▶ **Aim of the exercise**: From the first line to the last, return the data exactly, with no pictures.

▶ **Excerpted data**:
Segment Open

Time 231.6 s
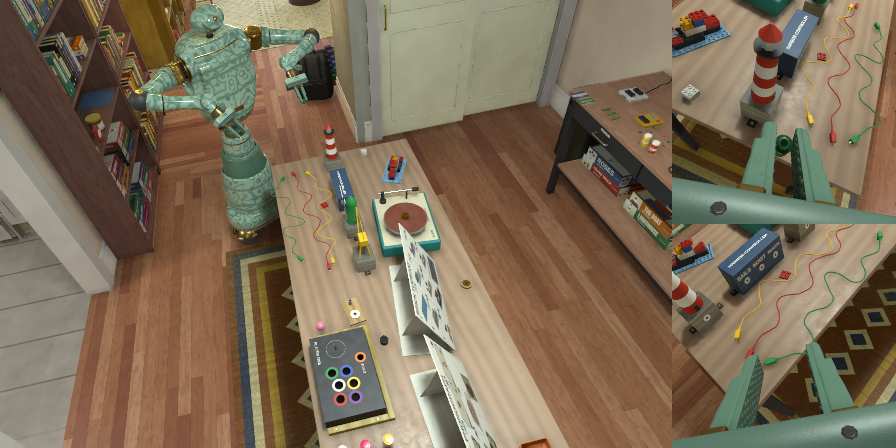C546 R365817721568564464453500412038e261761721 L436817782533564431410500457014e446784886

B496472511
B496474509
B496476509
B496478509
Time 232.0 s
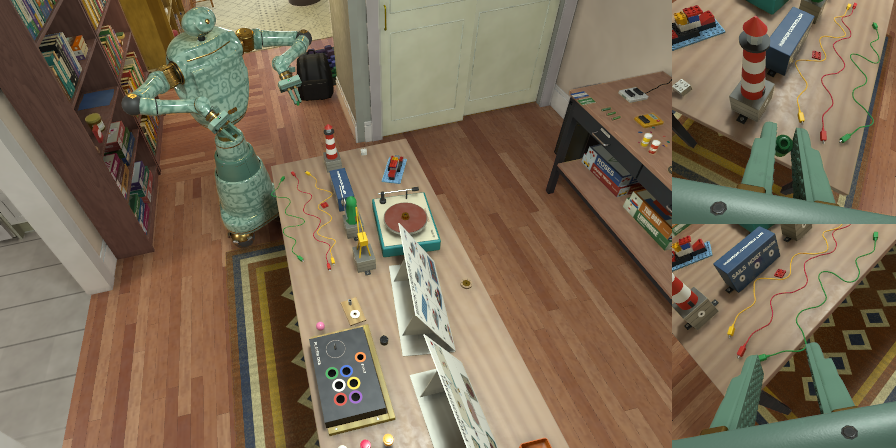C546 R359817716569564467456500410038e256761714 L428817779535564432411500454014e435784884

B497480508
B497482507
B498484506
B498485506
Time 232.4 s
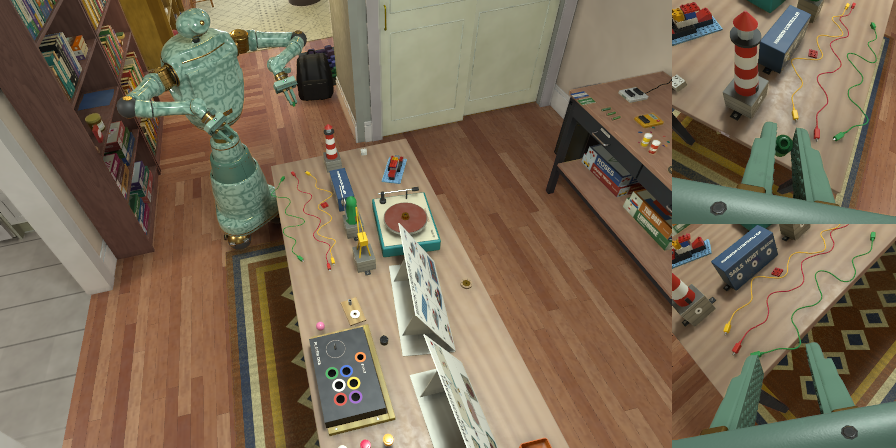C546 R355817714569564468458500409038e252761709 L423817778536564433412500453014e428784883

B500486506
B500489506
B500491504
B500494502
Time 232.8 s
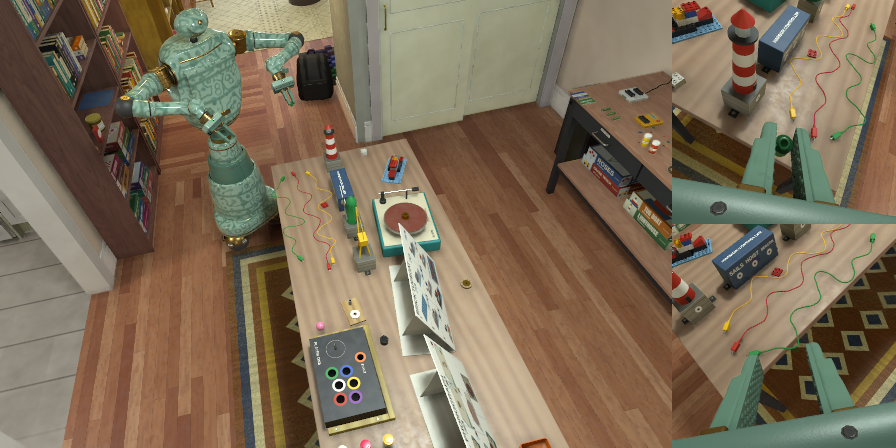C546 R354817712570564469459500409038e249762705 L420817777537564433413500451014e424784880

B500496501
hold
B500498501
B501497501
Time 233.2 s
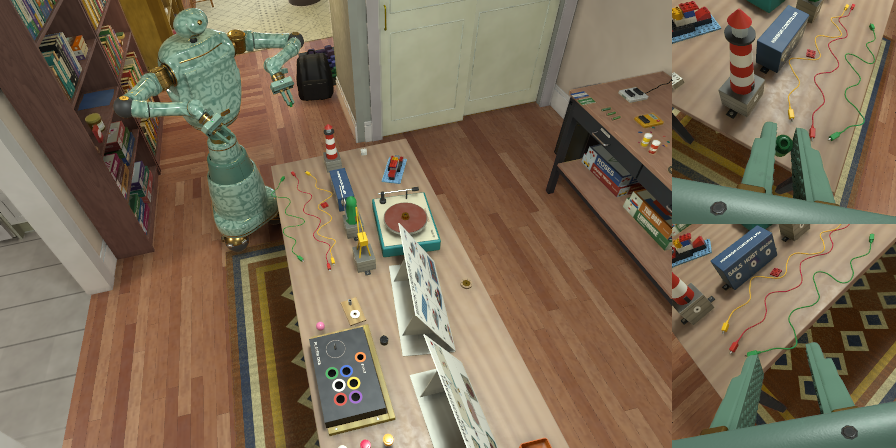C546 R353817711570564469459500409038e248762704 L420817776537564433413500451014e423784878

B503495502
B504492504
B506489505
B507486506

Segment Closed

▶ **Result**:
Time 231.6 s
C546 R365817721568564464453500412038e261761721 L436817782533564431410500457014e446784886

B496472511
B496474509
B496476509
B496478509
Time 232.0 s
C546 R359817716569564467456500410038e256761714 L428817779535564432411500454014e435784884

B497480508
B497482507
B498484506
B498485506
Time 232.4 s
C546 R355817714569564468458500409038e252761709 L423817778536564433412500453014e428784883

B500486506
B500489506
B500491504
B500494502
Time 232.8 s
C546 R354817712570564469459500409038e249762705 L420817777537564433413500451014e424784880

B500496501
hold
B500498501
B501497501
Time 233.2 s
C546 R353817711570564469459500409038e248762704 L420817776537564433413500451014e423784878

B503495502
B504492504
B506489505
B507486506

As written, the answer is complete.